The frame field approach is inspired by Polygonization by Frame Field Learning. The FrameFieldSegmentationPLModel adapts that work into the PyTorch Lightning / Hydra training framework used by this library.


The FrameFieldSegmentationPLModel Class

FrameFieldSegmentationPLModel extends the base Model class with frame field-specific logic: it builds a FrameFieldModel backbone (a segmentation network combined with a crossfield head), constructs a multi-component compound loss, and optionally inserts a ComputeSegGrads pre-processor for coupling losses.

pl_model:
_target_: pytorch_segmentation_models_trainer.model_loader.frame_field_model.FrameFieldSegmentationPLModel

Required Dataset

Frame field training requires a dataset that produces multi-channel ground truth masks (gt_polygons_image) alongside the crossfield angle map (gt_crossfield_angle). Use FrameFieldSegmentationDataset:

train_dataset:
_target_: pytorch_segmentation_models_trainer.dataset_loader.dataset.FrameFieldSegmentationDataset
input_csv_path: /data/train.csv
root_dir: /data
data_loader:
shuffle: true
num_workers: 4
pin_memory: true
drop_last: true
prefetch_factor: 2

The dataset returns batches as dictionaries with keys:

  • image — input image tensor (N, C, H, W)
  • gt_polygons_image — multi-channel mask (N, C_gt, H, W):
    • channel 0: interior mask
    • channel 1: edge mask
    • channel 2: vertex mask (required for CrossfieldAlign90Loss)
  • gt_crossfield_angle — crossfield angle map (N, 1, H, W)
  • class_freq — per-image class frequency for loss weighting
  • sizes — per-instance sizes for loss weighting

Backbone Configuration

The model is built from a segmentation backbone combined with a crossfield prediction head.

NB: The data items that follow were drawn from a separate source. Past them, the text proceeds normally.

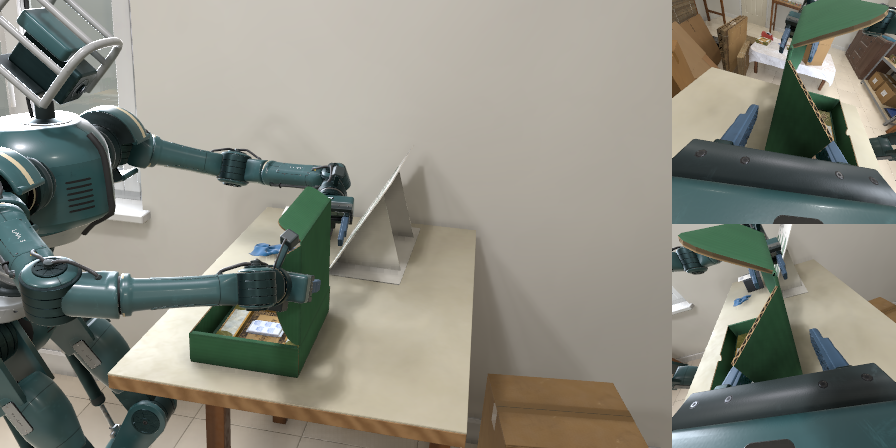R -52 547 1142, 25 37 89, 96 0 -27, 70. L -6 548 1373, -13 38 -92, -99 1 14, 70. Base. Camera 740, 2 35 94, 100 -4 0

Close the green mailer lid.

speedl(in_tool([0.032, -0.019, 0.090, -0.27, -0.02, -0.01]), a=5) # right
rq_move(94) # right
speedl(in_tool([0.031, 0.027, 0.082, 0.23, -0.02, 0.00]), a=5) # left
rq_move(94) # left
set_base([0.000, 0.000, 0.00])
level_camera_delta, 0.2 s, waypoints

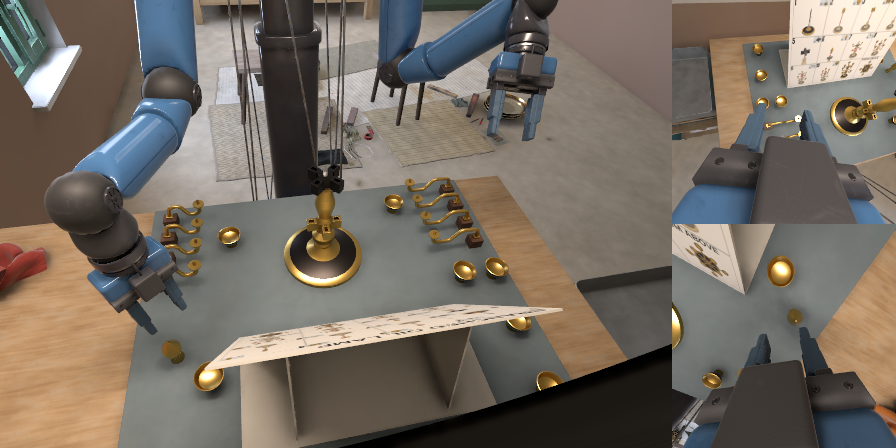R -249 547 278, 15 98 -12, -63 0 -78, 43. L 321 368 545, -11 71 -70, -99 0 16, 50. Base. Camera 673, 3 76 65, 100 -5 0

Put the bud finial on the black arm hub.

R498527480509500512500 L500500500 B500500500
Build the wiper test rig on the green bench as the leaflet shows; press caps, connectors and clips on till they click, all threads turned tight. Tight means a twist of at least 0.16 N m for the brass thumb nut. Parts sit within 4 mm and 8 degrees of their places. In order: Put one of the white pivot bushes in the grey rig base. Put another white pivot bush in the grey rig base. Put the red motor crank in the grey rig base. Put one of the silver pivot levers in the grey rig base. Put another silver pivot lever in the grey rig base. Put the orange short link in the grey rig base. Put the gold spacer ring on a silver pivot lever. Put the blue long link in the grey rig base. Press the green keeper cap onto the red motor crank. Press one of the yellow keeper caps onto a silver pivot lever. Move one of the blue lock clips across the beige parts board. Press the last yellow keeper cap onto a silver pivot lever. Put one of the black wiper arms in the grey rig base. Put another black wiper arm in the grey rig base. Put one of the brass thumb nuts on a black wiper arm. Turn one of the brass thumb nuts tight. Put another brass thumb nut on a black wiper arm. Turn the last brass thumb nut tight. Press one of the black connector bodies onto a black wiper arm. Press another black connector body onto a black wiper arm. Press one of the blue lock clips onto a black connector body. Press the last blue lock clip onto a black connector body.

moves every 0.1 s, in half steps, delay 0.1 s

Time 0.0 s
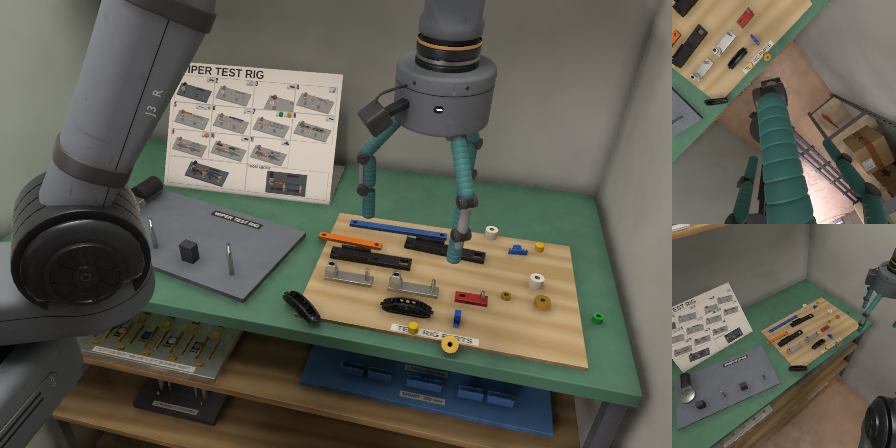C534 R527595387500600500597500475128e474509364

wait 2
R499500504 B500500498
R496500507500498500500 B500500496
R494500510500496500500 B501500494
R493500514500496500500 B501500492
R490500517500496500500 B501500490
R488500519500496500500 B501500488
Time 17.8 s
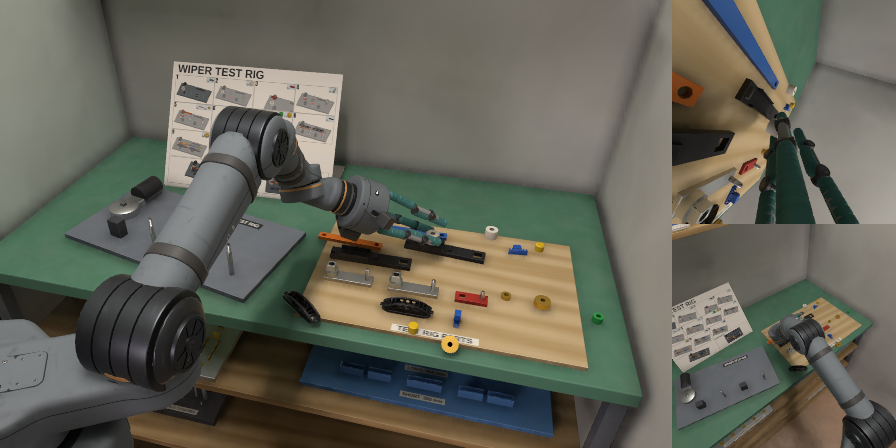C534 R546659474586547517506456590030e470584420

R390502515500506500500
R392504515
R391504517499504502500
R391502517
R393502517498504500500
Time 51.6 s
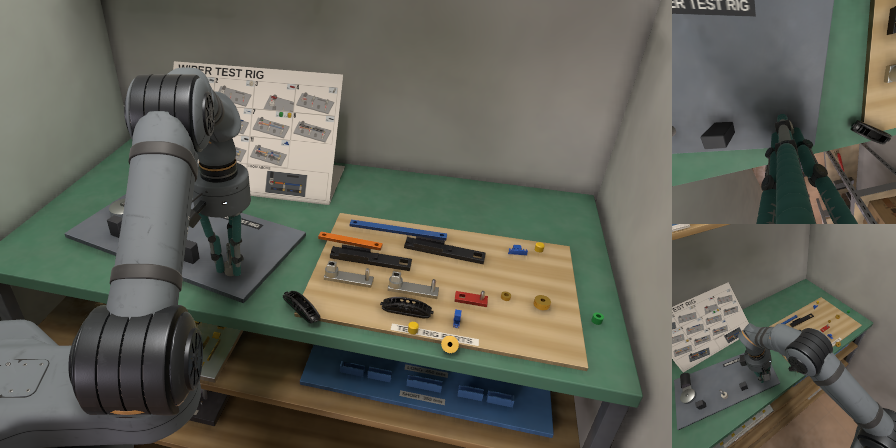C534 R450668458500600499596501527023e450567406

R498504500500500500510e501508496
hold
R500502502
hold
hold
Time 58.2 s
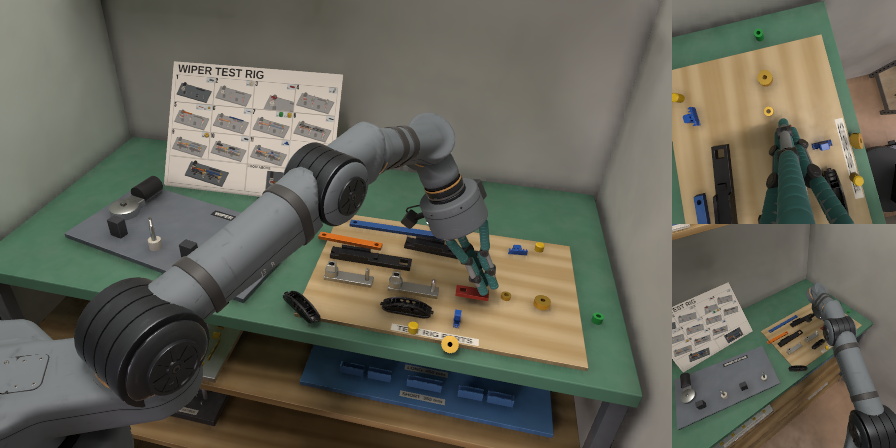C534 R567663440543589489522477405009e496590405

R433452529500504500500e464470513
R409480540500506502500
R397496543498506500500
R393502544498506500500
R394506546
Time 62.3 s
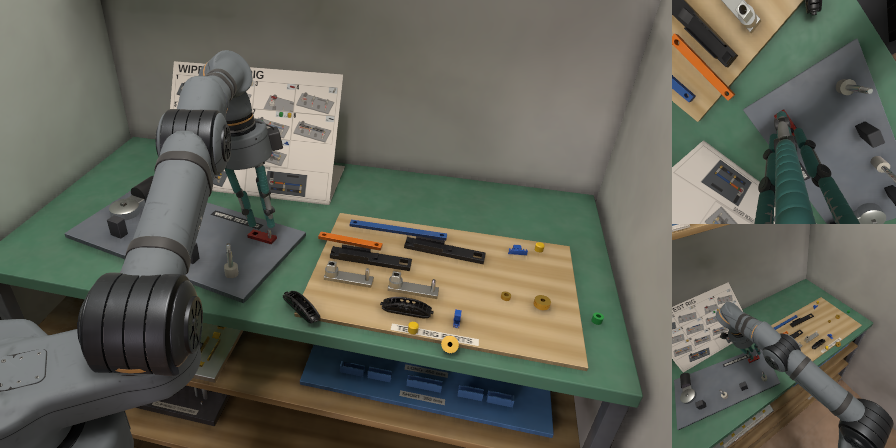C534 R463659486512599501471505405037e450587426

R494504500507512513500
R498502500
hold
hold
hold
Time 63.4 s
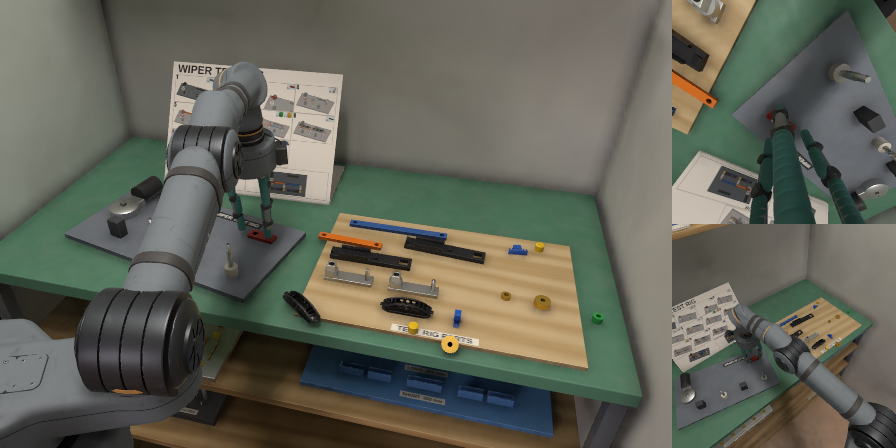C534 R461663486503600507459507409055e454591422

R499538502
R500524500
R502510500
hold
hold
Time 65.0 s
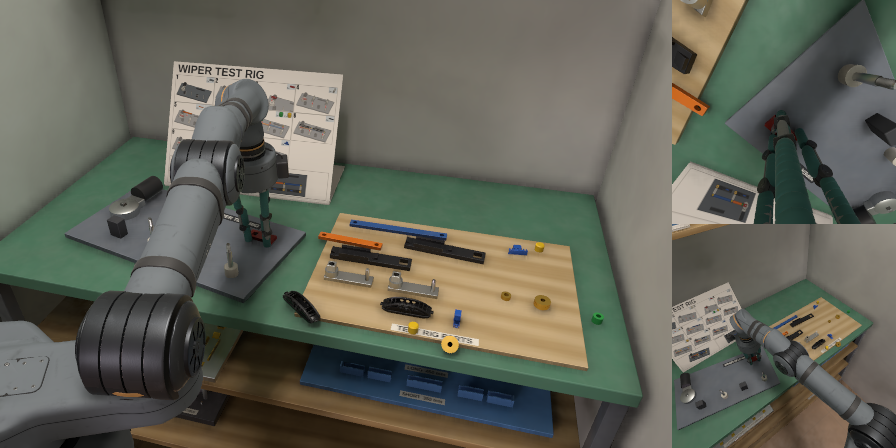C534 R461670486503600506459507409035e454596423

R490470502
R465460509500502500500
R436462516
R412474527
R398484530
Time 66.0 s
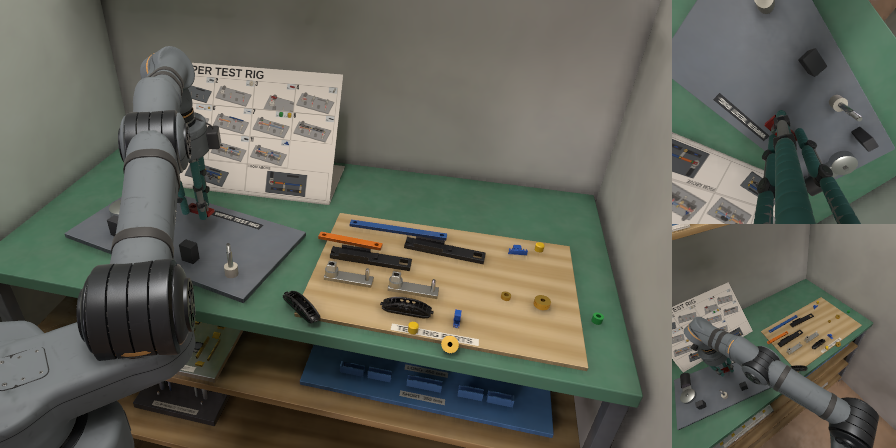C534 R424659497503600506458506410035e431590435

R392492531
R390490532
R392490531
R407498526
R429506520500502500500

Configure the backbone separately:

backbone:
_target_: segmentation_models_pytorch.Unet
encoder_name: resnet34
encoder_weights: imagenet
in_channels: 3
classes: 2 # interior + edge channels

compute_seg: true
compute_crossfield: true

seg_params:
compute_interior: true
compute_edge: true
compute_vertex: true

Compound Loss Configuration

Frame field training uses a MultiLoss that combines several loss components. Configure it under loss_params:

loss_params:
compound_loss:
normalize_losses: true # normalize each component by its running average

seg_loss_params:
bce_coef: 0.5
dice_coef: 0.5
tversky_focal_coef: 0.0
use_dist: true # use distance-weighted loss (U-Net paper)
use_size: true # use instance-size weighting
w0: 10.0
sigma: 5.0

multiloss:
coefs:
epoch_thresholds: [0, 10, 100]
seg: 1.0
crossfield_align: 0.1
crossfield_align90: 0.05
crossfield_smooth: 0.025
seg_interior_crossfield: 0.5
seg_edge_crossfield: 0.5
seg_edge_interior: 0.2

Loss Components

ComponentDescription
segCombined BCE + Dice loss on interior/edge segmentation masks
crossfield_alignAligns frame field tangents to ground truth polygon edges
crossfield_align90Aligns 90-degree rotated frame field to edges (excluding vertices)
crossfield_smoothLaplacian smoothness penalty on the crossfield away from edges
seg_interior_crossfieldCoupling: interior seg gradient aligns with crossfield
seg_edge_crossfieldCoupling: edge seg gradient aligns with crossfield
seg_edge_interiorCoupling: edge prediction matches interior gradient norm
Weight Scheduling

epoch_thresholds enables weight scheduling over training. Provide lists of values instead of scalars to interpolate weights between epoch milestones:

multiloss:
coefs:
epoch_thresholds: [0, 20, 100]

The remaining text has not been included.